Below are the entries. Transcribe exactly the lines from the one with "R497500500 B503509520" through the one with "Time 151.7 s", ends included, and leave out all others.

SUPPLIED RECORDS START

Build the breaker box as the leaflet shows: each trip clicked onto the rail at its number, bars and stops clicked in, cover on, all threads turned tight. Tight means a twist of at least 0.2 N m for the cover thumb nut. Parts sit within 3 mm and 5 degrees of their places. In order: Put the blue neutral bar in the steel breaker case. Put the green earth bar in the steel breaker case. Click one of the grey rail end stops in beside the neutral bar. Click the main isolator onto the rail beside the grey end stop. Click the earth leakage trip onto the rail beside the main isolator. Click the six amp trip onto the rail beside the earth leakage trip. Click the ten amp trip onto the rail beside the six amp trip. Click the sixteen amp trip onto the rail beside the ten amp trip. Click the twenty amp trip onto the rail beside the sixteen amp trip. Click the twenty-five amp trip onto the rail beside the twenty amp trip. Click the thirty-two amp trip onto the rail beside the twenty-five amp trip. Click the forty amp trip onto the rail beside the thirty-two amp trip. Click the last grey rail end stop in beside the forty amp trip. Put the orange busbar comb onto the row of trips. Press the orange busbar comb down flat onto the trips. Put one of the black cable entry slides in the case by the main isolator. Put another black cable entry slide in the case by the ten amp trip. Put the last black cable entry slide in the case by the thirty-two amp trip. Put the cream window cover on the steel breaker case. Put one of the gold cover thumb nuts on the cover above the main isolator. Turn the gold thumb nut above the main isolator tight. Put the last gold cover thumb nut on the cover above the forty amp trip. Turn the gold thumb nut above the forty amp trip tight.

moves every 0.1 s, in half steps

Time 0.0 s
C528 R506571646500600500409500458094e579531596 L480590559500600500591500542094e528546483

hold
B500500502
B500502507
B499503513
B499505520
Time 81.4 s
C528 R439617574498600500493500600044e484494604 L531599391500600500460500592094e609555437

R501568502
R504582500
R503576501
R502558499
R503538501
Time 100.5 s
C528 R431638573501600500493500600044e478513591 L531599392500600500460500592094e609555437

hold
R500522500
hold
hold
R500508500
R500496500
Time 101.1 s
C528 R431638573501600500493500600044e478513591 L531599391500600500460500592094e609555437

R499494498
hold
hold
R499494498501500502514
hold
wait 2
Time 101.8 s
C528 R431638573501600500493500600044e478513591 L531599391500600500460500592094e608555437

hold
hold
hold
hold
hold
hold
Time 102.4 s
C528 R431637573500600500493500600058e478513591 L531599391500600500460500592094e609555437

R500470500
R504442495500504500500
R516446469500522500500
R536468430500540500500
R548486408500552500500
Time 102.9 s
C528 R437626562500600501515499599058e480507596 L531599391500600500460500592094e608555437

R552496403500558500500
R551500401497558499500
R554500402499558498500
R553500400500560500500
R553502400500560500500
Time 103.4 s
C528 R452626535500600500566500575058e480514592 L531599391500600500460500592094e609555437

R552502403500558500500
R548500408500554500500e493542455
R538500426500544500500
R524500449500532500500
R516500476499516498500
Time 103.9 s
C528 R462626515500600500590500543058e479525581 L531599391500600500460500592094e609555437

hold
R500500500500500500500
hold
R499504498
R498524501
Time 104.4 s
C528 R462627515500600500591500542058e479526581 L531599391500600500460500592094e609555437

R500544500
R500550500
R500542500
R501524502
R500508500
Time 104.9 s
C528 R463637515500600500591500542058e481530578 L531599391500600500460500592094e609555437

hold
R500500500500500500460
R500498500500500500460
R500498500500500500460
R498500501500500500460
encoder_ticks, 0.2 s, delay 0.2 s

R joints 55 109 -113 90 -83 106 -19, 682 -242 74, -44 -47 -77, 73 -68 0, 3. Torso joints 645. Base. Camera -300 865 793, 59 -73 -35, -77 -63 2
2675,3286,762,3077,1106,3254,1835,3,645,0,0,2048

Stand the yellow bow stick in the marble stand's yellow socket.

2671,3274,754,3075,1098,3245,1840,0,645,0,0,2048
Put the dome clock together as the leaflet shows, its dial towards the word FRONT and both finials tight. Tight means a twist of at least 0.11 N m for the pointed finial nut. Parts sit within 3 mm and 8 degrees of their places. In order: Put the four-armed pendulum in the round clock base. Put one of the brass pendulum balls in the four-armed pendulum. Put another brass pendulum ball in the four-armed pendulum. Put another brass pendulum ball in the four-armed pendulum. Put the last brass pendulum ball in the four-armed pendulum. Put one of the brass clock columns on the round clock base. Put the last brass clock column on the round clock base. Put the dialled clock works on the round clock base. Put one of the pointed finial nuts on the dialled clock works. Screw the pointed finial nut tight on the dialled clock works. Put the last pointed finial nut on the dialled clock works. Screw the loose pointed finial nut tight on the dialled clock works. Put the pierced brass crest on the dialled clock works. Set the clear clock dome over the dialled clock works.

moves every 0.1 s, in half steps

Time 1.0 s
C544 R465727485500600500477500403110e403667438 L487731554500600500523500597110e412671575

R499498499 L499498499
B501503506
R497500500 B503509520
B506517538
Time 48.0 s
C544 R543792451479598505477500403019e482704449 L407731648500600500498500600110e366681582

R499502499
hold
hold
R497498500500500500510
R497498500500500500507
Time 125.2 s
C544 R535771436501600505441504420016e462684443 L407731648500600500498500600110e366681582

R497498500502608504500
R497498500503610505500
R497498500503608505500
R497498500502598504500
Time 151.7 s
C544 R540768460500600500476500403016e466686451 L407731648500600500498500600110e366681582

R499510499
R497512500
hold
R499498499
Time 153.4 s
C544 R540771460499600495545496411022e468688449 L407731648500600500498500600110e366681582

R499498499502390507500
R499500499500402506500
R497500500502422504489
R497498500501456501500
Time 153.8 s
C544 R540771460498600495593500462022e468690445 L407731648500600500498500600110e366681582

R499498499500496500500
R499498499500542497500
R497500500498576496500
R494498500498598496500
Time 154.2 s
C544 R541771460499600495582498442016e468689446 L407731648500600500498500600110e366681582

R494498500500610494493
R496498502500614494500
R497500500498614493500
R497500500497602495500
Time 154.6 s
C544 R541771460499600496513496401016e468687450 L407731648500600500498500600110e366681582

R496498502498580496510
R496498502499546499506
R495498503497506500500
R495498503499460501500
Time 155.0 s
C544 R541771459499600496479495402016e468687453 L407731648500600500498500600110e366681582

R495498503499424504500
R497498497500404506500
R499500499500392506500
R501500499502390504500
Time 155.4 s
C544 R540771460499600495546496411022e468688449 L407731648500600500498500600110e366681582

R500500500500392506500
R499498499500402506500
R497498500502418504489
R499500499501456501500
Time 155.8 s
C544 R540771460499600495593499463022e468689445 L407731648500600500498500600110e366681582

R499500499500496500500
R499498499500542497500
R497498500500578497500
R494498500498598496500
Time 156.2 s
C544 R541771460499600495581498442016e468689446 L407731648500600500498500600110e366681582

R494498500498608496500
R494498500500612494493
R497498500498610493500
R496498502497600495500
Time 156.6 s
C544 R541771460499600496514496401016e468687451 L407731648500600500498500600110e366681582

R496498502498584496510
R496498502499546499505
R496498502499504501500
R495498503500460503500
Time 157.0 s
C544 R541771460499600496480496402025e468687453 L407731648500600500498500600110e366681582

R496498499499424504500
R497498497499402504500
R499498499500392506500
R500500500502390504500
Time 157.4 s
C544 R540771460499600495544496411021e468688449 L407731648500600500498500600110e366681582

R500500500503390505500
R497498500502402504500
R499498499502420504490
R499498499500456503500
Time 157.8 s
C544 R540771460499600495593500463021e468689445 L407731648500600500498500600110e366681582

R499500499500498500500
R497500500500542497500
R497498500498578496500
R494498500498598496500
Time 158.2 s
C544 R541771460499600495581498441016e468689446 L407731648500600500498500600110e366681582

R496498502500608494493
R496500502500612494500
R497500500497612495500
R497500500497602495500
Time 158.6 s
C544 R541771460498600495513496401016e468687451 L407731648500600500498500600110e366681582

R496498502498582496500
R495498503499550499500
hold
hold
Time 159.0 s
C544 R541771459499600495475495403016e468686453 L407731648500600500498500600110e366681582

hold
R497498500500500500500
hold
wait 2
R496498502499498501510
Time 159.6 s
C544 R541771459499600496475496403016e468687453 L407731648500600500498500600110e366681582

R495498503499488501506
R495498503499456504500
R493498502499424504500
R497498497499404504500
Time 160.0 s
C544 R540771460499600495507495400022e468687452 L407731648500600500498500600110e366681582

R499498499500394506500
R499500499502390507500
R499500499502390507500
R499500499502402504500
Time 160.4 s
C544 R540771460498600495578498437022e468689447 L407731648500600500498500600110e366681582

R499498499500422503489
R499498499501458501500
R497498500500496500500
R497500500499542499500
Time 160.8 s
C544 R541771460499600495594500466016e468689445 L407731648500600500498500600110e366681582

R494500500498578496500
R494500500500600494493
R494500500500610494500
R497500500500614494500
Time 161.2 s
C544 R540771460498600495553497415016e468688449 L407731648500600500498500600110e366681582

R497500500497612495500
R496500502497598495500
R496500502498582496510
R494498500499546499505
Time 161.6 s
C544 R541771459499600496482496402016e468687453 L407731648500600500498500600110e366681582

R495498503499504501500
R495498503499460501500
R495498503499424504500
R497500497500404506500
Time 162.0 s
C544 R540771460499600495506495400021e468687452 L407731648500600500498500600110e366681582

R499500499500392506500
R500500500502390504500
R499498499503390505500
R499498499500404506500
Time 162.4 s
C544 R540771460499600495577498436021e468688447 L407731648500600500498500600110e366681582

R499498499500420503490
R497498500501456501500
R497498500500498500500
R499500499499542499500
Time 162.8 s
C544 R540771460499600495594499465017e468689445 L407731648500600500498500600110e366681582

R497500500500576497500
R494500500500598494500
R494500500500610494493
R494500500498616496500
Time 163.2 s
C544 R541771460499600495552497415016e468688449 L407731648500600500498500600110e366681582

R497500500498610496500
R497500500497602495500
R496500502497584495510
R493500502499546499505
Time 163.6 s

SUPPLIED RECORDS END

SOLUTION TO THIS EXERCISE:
R497500500 B503509520
B506517538
Time 48.0 s
C544 R543792451479598505477500403019e482704449 L407731648500600500498500600110e366681582

R499502499
hold
hold
R497498500500500500510
R497498500500500500507
Time 125.2 s
C544 R535771436501600505441504420016e462684443 L407731648500600500498500600110e366681582

R497498500502608504500
R497498500503610505500
R497498500503608505500
R497498500502598504500
Time 151.7 s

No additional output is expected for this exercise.